Sul campo si combatte per il controllo di Ras Al-Ayn, mentre si prepara l'assalto a Tel Abyad. La penetrazione turca per tagliare linee di collegamento fino a quattro giorni fa tenute dai curdi, sarebbe arrivata in punti strategici ai 30 chilometri che rappresentano l'ampiezza della fascia da ripulire tramite l'operazione Fonte di pace ordinata da Erdogan. I bombardamenti, invece, sono concentrati sui centri minacciati via terra. A Kamishli e Kobane, il rischio di un coinvolgimento delle truppe americane nell'area, con il giallo di un bombardamento che ha colpito a poche centinaia di metri da una base Usa, ha determinato un rallentamento dell'offensiva per la reazione del Pentagono (e nonostante la smentita della Difesa di Ankara).

Secondo fonti curde, oltre 190mila sarebbero gli sfollati alla mezzanotte di venerdì, disordinatamente e disperatamente in fuga. E vi sarebbe pure una vittima altamente simbolica, la segretaria generale del Partito per il futuro della Siria la laica Havrim Khalaf, rimasta uccisa nell'esplosione di un'autobomba a Kamishli, un attentato dell'Isis che sta rialzando la testa e punta a liberare i prigionieri nei numerosi centri di detenzione vigilati (non si sa fino a quando) dai curdi.

Sul campo il lavoro sporco, la bonifica dei villaggi da quelli che per i turchi sono i terroristi dell'YPG componente curda maggioritaria dell'SDF, le Forze democratiche siriane, così come alcune esecuzioni segnalate da associazioni umanitarie locali, è svolto dai miliziani dell'Els. L'esercito turco consolida le posizioni, mentre tutto il dispositivo è sostenuto dall'artiglieria e dai raid aerei. Per questo i curdi invocano la creazione di una no-fly zone, e lanciano un appello alle forze americane richiamandole alla «responsabilità morale» di aiutare chi ha combattuto al loro fianco contro il terrorismo del Califfato.

L'IMPEGNO
Centinaia di jihadisti sono detenuti in una sola prigione presa di mira ieri a Hasake, Nord-Est della Siria, in un altro attentato. Per tranquillizzare le cancellerie di tutto il mondo circa gli effetti che l'offensiva potrà avere sul risorgere dell'Isis, il ministero degli Esteri turco avverte che sarà Ankara a garantire la detenzione dei combattenti dell'Isis, mentre collaborerà al rimpatrio dei familiari «non coinvolti nei crimini». Intanto, come sempre succede nelle guerre mediorientali, si muove la diplomazia delle potenze con interessi nell'area. Il presidente russo, Vladimir Putin, invoca il ritiro dalla Siria di tutte le forze militari straniere «illegali», con ciò attribuendo soltanto ad Assad e al governo siriano il diritto di autorizzare qualsiasi intervento. «L'integrità siriana dev'essere ripristinata - ha detto Putin - E questo vale anche per noi russi, se il governo siriano decidesse che non ha più bisogno di noi».

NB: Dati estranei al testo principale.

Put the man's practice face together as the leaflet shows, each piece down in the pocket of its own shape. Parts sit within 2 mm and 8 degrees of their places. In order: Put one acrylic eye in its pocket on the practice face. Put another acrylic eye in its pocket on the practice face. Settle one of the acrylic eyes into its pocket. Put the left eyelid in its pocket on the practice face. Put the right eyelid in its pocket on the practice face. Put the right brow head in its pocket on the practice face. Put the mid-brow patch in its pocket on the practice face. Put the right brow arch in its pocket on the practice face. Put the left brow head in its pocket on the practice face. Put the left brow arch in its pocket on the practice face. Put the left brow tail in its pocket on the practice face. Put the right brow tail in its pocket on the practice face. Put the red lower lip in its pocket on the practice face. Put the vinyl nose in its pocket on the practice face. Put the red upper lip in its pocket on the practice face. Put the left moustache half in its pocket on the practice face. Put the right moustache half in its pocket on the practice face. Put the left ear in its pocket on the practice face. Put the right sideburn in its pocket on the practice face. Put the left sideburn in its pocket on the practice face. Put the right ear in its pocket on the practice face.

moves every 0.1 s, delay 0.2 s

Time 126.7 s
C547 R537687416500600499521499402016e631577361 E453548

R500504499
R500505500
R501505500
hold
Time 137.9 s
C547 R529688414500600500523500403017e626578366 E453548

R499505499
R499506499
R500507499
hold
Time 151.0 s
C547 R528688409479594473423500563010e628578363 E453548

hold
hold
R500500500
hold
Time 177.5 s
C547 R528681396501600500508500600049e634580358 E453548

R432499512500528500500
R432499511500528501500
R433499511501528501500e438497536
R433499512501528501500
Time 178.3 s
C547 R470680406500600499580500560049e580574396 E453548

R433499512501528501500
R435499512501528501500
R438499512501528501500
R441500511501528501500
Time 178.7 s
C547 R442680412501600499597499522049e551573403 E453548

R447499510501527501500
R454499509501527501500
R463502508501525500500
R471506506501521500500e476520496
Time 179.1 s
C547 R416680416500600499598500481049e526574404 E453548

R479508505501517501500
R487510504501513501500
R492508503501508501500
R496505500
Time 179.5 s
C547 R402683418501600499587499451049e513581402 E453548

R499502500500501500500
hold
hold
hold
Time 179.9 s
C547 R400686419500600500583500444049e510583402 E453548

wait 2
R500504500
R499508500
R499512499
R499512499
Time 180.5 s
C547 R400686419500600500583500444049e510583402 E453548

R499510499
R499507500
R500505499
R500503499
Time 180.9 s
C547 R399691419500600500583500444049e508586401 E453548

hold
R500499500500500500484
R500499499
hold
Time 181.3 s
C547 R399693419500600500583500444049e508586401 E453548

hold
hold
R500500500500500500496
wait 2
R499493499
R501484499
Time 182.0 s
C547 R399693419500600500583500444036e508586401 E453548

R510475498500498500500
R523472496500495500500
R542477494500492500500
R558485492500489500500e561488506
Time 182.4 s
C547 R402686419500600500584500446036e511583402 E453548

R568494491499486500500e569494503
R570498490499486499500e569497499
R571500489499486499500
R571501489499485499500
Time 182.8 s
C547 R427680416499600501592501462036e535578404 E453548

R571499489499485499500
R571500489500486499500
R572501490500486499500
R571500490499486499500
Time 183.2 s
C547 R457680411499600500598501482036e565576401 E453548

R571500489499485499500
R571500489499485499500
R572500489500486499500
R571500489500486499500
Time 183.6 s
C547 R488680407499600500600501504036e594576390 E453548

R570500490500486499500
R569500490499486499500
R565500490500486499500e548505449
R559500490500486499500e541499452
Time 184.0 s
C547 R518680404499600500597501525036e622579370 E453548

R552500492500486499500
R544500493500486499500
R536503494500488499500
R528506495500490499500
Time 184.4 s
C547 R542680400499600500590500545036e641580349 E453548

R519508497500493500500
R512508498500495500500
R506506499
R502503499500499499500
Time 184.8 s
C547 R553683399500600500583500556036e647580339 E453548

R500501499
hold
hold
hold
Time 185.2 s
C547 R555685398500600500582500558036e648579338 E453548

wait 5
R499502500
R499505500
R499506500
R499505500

L'Iran si propone come mediatore tra Assad e Erdogan. Gli Stati Uniti ribadiscono di essere contrari all'azione turca (anche se l'hanno di fatto avallata con il ripiegamento e la non belligeranza delle forze che mantengono nell'area). La Lega Araba riduce i rapporti diplomatici con la Turchia che «minaccia la nostra sicurezza», prepara le sanzioni e arriva a ipotizzare il rientro di Damasco nell'organizzazione. Ma il fronte arabo anti-turco non comprende Qatar e Somalia. Intanto, secondo il Washington Post è possibile che l'attacco turco alle forze Usa sia stato intenzionale.